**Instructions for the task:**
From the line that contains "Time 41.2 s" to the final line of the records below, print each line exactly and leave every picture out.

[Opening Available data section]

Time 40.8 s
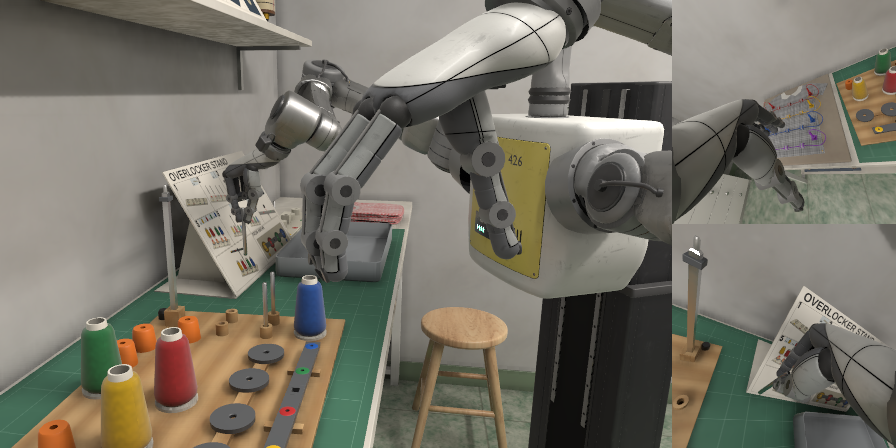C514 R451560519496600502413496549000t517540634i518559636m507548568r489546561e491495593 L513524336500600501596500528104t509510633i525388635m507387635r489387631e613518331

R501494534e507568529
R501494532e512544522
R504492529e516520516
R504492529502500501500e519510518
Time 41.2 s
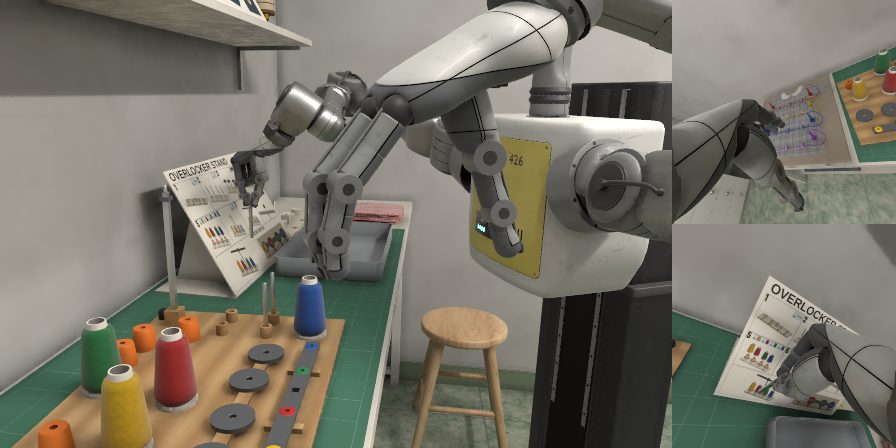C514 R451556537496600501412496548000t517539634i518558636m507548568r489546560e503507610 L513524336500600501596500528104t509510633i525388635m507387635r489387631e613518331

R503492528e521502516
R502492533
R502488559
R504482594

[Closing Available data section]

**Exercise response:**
Time 41.2 s
C514 R451556537496600501412496548000t517539634i518558636m507548568r489546560e503507610 L513524336500600501596500528104t509510633i525388635m507387635r489387631e613518331

R503492528e521502516
R502492533
R502488559
R504482594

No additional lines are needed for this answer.